I can't be picturing this right -- in my head you were climbing, the others were stopped 5' off the trail, and you pedaled into them. That's not what happened, is it?
 
Relax/slow down and scream/yell.
On multi use/multi directional trails systems I always dial back my speed if blind corners are a concern and make noise.
I yell prior to every blind corner whether I am travelling up or down.
You can mess it up in either direction if corners are blind, so when pedaling up I ride defensively and when heading down I ride expecting to encounter some head down hiker/dog walker/bird watcher/fellow rider with ear buds in every blind turn.
 
I came around a blind uphill corner on a quiet rainy weekday, slowed way down because i couldnt see. Three pretty little blonde girls 5-6 years old in pigtails holding a rope like they were climbing a mountain. Mom was panting about 30 yards back

Ill never forget how thankful i was that i was going slow. I stopped and warned every biker i met that day that theres were little kids ahead.

county park, they have as much right to the place as i do.
 
I can't be picturing this right -- in my head you were climbing, the others were stopped 5' off the trail, and you pedaled into them. That's not what happened, is it?
They were stopped and chatting/drinking water on the singletrack. This is a mild ascending singletrack on a steep sidehill wholly defined by 1) an uphill, near-vertical wall of tree roots, and 1) a downhill cliff into a ravine. The uphill near-vertical wall is what made the turn blind. There is no off-trail. The blind turn is very small radius, so you can be 5-feet behind the apex and nobody will see you until 5-feet away.

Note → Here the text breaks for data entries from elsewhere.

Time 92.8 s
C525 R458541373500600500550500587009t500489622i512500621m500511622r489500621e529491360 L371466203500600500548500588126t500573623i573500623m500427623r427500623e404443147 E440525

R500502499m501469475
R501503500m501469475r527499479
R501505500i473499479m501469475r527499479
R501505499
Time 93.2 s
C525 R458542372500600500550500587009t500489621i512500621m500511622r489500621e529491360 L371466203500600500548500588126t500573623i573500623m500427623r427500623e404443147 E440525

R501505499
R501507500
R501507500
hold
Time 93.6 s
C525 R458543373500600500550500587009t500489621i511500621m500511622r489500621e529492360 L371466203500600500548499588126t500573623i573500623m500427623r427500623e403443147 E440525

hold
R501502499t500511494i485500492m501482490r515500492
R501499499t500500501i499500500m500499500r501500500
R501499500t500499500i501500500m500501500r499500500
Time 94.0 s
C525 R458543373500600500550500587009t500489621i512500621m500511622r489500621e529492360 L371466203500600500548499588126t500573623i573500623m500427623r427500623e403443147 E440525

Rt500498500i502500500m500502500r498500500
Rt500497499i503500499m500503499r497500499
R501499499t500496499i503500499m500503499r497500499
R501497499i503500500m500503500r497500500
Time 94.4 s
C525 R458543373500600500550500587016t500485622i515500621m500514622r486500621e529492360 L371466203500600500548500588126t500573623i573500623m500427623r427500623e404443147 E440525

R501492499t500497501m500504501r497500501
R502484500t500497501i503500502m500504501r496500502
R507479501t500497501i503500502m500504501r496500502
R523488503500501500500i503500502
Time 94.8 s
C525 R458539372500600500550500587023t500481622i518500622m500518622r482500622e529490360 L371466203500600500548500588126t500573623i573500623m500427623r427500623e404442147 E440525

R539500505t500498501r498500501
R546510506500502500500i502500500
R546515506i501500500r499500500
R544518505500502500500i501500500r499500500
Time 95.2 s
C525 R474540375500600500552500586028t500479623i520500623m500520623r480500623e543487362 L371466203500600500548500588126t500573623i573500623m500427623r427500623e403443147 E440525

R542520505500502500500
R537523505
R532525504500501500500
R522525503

There is no easy place for them to stop off-trail, but they just means they shouldn't be stopped on the trail right around the blind turn. They should have simply stopped farther away to give people better sightlines. But that's merely a dangerous faux pas on their part. I really should have been yelling (I wasn't doing that then) and slowed to crawling speeds at that corner.
 
Any time you attack a blind corner at full speed you are taking a pretty serious risk. And not just for others, but for yourself. I tend to avoid trails with blind corners. Besides people and animals, there can be fallen trees (actually very often where I live, as we have tons of beetle kill) — and at the very least random baby heads and other debris that aren’t usually there.

I do use a Timberbell, and have been thanked for it probably at least 50 times now. But I still don’t fly around blind corners. A popular trail next to my house has two blind corners on it. Despite it being obviously a mountain bike trail on the descent, marked as directional, and a sign saying “hiking not recommended” — there are hikers nonetheless. And they are wearing earbuds. I have come close to flattening people (and myself) in those two corners— so now I always slow down.

I have also almost t-boned bears in both locations. It was very close.